MODA TRA I SETTORI A RISCHIO

Confesercenti: «Il tetto alle tariffe energetiche unico antidoto al crollo dei consumi»

Secondo i risultati di un sondaggio di Confesercenti comunicati ad Adnkronos, il 39% degli italiani ha intenzione di tagliare le spese di abbigliamento, cappotti, borse e scarpe per proteggersi da inflazione e caro bollette.

«Nonostante il buon andamento della stagione turistica - si legge in una nota dell’associazione - ad agosto i dati Istat riportano un forte flessione dei volumi di vendita, in confronto sia con luglio che con lo stesso mese dello scorso anno». Una discesa che, secondo Confsercenti, anticipa un’ulteriore contrazione, più marcata, che le attività commerciali stanno già segnalando relativamente a settembre e ai primi giorni di ottobre.  

Se finora a essere intaccati dalla riduzione della propensione alla spesa sono, nel settore extra-alimentare, soprattutto i beni durevoli, si rischia che ben presto tutti i consumi vengano interessati.

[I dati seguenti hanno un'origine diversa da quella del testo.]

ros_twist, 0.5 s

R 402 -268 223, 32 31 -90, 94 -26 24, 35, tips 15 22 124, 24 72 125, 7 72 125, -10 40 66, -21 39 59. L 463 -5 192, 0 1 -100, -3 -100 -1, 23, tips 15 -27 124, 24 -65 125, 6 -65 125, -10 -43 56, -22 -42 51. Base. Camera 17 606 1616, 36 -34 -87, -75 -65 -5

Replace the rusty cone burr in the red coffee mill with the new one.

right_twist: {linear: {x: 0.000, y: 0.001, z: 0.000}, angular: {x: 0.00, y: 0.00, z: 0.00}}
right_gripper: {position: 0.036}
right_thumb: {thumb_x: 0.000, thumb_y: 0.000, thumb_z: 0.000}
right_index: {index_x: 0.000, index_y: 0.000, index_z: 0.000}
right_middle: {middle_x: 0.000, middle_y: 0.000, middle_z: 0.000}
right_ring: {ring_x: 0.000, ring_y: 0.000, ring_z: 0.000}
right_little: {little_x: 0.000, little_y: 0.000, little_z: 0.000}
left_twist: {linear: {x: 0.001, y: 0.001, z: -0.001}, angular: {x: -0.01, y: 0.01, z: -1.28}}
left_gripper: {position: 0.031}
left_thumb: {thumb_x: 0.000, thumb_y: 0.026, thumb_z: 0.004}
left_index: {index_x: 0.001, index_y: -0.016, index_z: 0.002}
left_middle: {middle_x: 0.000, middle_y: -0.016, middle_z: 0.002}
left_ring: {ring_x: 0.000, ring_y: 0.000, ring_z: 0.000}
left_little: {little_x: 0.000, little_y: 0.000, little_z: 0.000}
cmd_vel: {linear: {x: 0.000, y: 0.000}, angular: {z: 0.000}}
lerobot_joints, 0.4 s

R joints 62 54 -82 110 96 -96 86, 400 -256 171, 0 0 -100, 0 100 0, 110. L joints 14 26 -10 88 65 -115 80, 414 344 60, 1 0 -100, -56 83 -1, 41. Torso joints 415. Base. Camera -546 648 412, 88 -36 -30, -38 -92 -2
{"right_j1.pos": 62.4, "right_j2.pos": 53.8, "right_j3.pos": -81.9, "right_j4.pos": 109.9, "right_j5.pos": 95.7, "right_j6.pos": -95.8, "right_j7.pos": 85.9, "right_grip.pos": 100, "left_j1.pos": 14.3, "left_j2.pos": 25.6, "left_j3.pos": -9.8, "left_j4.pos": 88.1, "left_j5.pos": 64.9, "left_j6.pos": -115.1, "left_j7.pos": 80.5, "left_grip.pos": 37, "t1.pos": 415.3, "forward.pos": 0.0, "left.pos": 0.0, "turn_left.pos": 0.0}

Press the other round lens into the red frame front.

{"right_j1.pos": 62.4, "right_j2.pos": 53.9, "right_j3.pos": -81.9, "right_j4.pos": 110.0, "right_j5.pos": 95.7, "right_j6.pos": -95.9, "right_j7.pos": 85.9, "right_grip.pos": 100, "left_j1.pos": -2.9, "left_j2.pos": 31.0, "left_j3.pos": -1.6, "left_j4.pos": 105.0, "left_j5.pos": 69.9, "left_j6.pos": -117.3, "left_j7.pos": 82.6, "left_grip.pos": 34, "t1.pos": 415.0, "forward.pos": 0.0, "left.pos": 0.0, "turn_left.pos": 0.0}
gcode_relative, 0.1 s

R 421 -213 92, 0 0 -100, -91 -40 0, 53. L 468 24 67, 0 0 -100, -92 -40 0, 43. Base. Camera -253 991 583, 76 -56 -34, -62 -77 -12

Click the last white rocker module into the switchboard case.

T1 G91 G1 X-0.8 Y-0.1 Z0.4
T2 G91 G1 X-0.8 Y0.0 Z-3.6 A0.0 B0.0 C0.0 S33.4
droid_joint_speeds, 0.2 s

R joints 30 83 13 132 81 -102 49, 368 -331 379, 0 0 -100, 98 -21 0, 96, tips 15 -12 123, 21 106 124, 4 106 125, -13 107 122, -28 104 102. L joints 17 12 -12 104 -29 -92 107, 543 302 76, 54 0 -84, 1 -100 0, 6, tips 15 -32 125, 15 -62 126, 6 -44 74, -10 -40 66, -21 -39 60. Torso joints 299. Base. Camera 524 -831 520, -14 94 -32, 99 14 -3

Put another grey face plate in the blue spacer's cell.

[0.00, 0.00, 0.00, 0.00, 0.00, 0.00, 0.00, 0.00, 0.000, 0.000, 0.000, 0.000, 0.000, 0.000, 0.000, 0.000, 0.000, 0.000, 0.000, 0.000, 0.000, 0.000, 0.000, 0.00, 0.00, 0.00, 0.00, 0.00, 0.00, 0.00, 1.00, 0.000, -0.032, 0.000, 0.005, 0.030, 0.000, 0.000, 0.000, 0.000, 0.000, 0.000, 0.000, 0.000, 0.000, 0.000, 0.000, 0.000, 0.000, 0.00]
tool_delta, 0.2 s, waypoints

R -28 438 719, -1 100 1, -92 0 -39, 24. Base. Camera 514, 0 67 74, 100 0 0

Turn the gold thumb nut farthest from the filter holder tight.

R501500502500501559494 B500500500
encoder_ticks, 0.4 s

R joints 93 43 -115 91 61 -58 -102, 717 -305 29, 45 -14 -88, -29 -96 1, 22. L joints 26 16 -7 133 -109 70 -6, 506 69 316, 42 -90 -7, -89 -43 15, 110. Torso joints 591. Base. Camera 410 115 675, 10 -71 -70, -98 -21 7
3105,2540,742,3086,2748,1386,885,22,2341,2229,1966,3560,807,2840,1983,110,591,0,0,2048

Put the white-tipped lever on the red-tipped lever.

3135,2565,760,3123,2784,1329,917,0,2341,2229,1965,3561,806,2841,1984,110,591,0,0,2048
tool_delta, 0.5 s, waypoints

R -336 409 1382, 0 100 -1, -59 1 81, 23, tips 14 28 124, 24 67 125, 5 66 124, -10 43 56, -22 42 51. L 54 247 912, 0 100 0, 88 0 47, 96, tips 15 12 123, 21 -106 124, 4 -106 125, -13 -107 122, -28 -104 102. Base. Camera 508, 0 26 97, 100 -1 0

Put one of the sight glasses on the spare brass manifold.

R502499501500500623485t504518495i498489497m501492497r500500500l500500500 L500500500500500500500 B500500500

«Monitorando il risparmio delle famiglie - continua la nota - Istat evidenzia come queste abbiano eroso nel secondo trimestre già oltre due punti di propensione al risparmio, per mantenere un certo livello di acquisti. Risorse che si esauriranno nei prossimi mesi: l’autunno sarà dunque il banco di prova della capacità di resilienza delle imprese della distribuzione commerciale, anche se i piccoli sono già in debito d’ossigeno».  

Gli esercizi di vicinato registrano, infatti, un crollo nei volumi del -4% rispetto a un anno fa, concentrato in particolare nel comparto non food. Continua invece l’ascesa del commercio elettronico, che come fa notare Confesercenti opera in regime di completa deregulation e si sta già preparando all’assalto del Natale, tra Prime Days e Black Friday, essendo più al riparo dalle conseguenze dell’aumento dei costi energetici, soprattutto rispetto ai già citati punti vendita di vicinato.

«In questo quadro, a nostro avviso - conclude il comunicato - l’unica soluzione possibile rimane l’imposizione di un tetto alle tariffe energetiche, che riporti i costi per l’approvvigionamento di energia e gas a livelli sostenibili per famiglie e imprese. Senza un intervento di questo tipo l’inflazione continuerà a salire e a far contrarre i consumi, per i quali non è difficile prevedere quest’autunno una vera e propria caduta libera».